Space-Time Video Completion

  • Ydo Wexler ,
  • Eli Shechtman ,
  • Michal Irani

Proceedings IEEE Conference Computer Vision and Pattern Recognition (CVPR) |

This paper presents a new framework for completion of missing information based on local structures. It poses the task of completion as a global optimization problem with a well-defined objective function and derives a new algorithm to optimize it. Missing values are constrained to form coherent structures with respect to reference examples.

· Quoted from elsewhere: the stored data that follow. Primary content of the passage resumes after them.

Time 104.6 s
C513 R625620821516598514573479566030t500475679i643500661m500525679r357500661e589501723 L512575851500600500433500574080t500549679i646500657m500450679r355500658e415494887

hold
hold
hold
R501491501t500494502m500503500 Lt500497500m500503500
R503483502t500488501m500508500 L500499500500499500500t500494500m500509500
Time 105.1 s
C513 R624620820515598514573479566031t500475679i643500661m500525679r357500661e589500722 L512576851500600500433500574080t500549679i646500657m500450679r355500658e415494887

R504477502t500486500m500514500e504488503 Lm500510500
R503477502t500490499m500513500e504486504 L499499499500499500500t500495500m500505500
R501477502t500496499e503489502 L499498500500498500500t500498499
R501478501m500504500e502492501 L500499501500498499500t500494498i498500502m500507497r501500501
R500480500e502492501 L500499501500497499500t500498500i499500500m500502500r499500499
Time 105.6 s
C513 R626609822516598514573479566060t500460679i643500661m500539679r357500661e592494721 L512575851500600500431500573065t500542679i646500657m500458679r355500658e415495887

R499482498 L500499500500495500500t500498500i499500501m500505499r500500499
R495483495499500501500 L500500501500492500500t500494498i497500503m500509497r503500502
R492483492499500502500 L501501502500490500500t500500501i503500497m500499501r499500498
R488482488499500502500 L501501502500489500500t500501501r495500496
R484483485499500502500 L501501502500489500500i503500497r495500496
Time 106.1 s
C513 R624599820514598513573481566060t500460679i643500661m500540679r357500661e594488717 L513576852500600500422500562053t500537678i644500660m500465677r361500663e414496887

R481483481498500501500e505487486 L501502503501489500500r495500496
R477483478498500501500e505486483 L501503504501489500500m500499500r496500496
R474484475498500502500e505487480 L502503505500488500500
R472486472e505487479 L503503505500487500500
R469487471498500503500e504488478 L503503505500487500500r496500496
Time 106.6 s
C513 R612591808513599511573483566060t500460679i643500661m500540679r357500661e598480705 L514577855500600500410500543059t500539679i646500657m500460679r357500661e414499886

We apply this method to space-time completion of large space-time “holes” in video sequences of complex dynamic scenes. The missing portions are filled in by sampling spatio-temporal patches from the available parts of the video, while enforcing global spatio-temporal consistency between all patches in and around the hole. The consistent completion of static scene parts simultaneously with dynamic behaviors leads to realistic looking video sequences and images.

Space-time video completion is useful for a variety of tasks, including, but not limited to: (i) Sophisticated video removal (of undesired static or dynamic objects) by completing the appropriate static or dynamic background information, (ii) Correction of missing/corrupted video frames in old movies, (iii) Modifying a visual story by replacing unwanted elements, (iv) Creation of video textures by extending smaller ones, (v) Creation of complete field-of-view stabilized video, and (vi) As images are one-frame videos, we apply the method to this special case as well.